* [PATCH V5 1/3] driver core: add device_has_managed_msi_irq
2021-07-21 9:17 [PATCH V5 0/3] blk-mq: fix blk_mq_alloc_request_hctx Ming Lei
@ 2021-07-21 9:17 ` Ming Lei
2021-07-21 13:48 ` Greg Kroah-Hartman
2021-07-21 14:36 ` Christoph Hellwig
2021-07-21 9:17 ` [PATCH V5 2/3] blk-mq: mark if one queue map uses managed irq Ming Lei
2021-07-21 9:17 ` [PATCH V5 3/3] blk-mq: don't deactivate hctx if managed irq isn't used Ming Lei
2 siblings, 2 replies; 11+ messages in thread
From: Ming Lei @ 2021-07-21 9:17 UTC (permalink / raw)
To: Jens Axboe, Christoph Hellwig, linux-block, Greg Kroah-Hartman
Cc: Thomas Gleixner, John Garry, Sagi Grimberg, Daniel Wagner,
Wen Xiong, Hannes Reinecke, Ming Lei
irq vector allocation with managed affinity may be used by driver, and
blk-mq needs this info for draining queue because genirq core will shutdown
managed irq when all CPUs in the affinity mask are offline.
The info of using managed irq is often produced by drivers, and it is
consumed by blk-mq, so different subsystems are involved in this info flow.
Address this issue by adding one helper of device_has_managed_msi_irq()

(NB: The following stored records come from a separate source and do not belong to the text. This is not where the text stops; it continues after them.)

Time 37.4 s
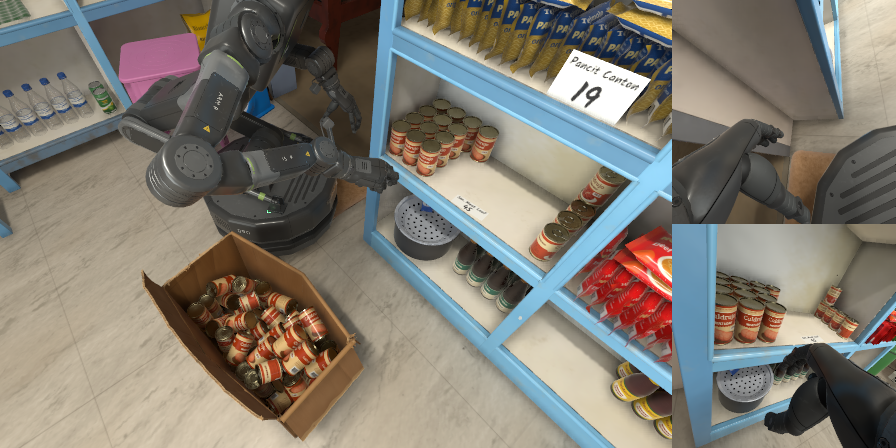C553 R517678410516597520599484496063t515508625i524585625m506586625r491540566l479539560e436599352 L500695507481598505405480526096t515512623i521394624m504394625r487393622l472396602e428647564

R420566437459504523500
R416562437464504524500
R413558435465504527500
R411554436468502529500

which is suggested by John Garry.
Suggested-by: John Garry <john.garry@huawei.com>
Signed-off-by: Ming Lei <ming.lei@redhat.com>
---
drivers/base/core.c | 15 +++++++++++++++
include/linux/device.h | 2 ++
2 files changed, 17 insertions(+)
diff --git a/drivers/base/core.c b/drivers/base/core.c
index cadcade65825..41daf9fabdfb 100644
--- a/drivers/base/core.c
+++ b/drivers/base/core.c
@@ -29,6 +29,7 @@
#include <linux/sched/mm.h>
#include <linux/sysfs.h>
#include <linux/dma-map-ops.h> /* for dma_default_coherent */
+#include <linux/msi.h> /* for device_has_managed_irq */
#include "base.h"
#include "power/power.h"
@@ -4797,3 +4798,17 @@ int device_match_any(struct device *dev, const void *unused)
return 1;
}
EXPORT_SYMBOL_GPL(device_match_any);
+
+bool device_has_managed_msi_irq(struct device *dev)
+{
+ struct msi_desc *desc;
+
+ if (IS_ENABLED(CONFIG_GENERIC_MSI_IRQ)) {
+ for_each_msi_entry(desc, dev) {
+ if (desc->affinity && desc->affinity->is_managed)
+ return true;
+ }
+ }
+ return false;
+}
+EXPORT_SYMBOL_GPL(device_has_managed_msi_irq);
diff --git a/include/linux/device.h b/include/linux/device.h
index 59940f1744c1..b1255524ce8b 100644
--- a/include/linux/device.h
+++ b/include/linux/device.h
@@ -981,4 +981,6 @@ extern long sysfs_deprecated;
#define sysfs_deprecated 0
#endif
+bool device_has_managed_msi_irq(struct device *dev);
+
#endif /* _DEVICE_H_ */
--
2.31.1
^ permalink raw reply related [flat|nested] 11+ messages in thread
* Re: [PATCH V5 1/3] driver core: add device_has_managed_msi_irq
2021-07-21 9:17 ` [PATCH V5 1/3] driver core: add device_has_managed_msi_irq Ming Lei
@ 2021-07-21 13:48 ` Greg Kroah-Hartman
2021-07-21 14:36 ` Christoph Hellwig
1 sibling, 0 replies; 11+ messages in thread
From: Greg Kroah-Hartman @ 2021-07-21 13:48 UTC (permalink / raw)
To: Ming Lei
Cc: Jens Axboe, Christoph Hellwig, linux-block, Thomas Gleixner,
John Garry, Sagi Grimberg, Daniel Wagner, Wen Xiong,
Hannes Reinecke
On Wed, Jul 21, 2021 at 05:17:21PM +0800, Ming Lei wrote:
> irq vector allocation with managed affinity may be used by driver, and
> blk-mq needs this info for draining queue because genirq core will shutdown
> managed irq when all CPUs in the affinity mask are offline.
>
> The info of using managed irq is often produced by drivers, and it is
> consumed by blk-mq, so different subsystems are involved in this info flow.
>
> Address this issue by adding one helper of device_has_managed_msi_irq()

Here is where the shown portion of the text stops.